Ronald Sapsford wrote in a December report he recognizes pharmacists have lost revenue from the mark-up on ODB prescriptions and is reviewing the problem.
He noted they intend to provide more details on how to address the situation in the future.
But to make up for this, explained McKinnon, pharmacists have been allowed to increase their dispensing fee from just $6.57 to $7.
“It’s absurdly low,” he remarked. “The dispensing fees should be around $10-$12.”
And although the cost of drugs has gone up by 150 percent for the province’s ODB plan in the past 10 years, McKinnon noted it’s been nearly 20 years since dispensing fees have increased.
In addition, the regulation change will allow pharmacy mark-up on drugs dispensed through the ODB plan to decrease from 10 percent to eight percent, and a two-tiered pricing system on generic drugs is proposed.
“It will be a nightmare to keep track of inventory,” McKinnon said, adding he’d have to have two inventories with the new system—one priced at one level and the other at the higher amount.
“It’s pretty complicated. . . . And no one has a clue what’s going to happen,” he stressed.
Rainy River Drugs pharmacist Sarah Berg told the Rainy River Record earlier this month that she projects she’ll lose between $10,000-$15,000 on her inventory alone.
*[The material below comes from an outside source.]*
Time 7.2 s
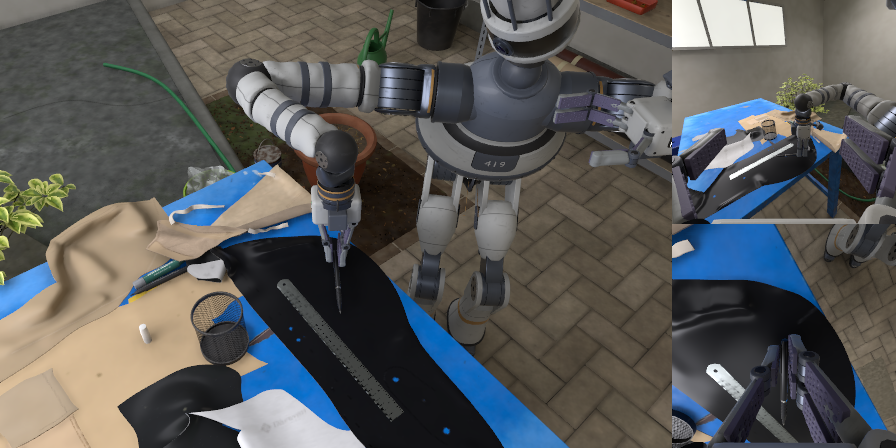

“I will have to sell drugs at a lower price than I did before that date, and had to buy them at a higher price before that date,” she noted. “I hope I don’t have to close, but I can’t stay open losing money.”
But McKinnon isn’t feeling defeated yet.
“Worst-case scenario, this place might not be sustainable, but I don’t think it’s going to be that bad,” he remarked. “But you never know.”
He noted he’d really like to take over business, but is going to play it by ear before any further decisions are made.
“Hopefully it won’t be so bad that there will just be the big chain pharmacies left. That would be kind of scary,” he warned.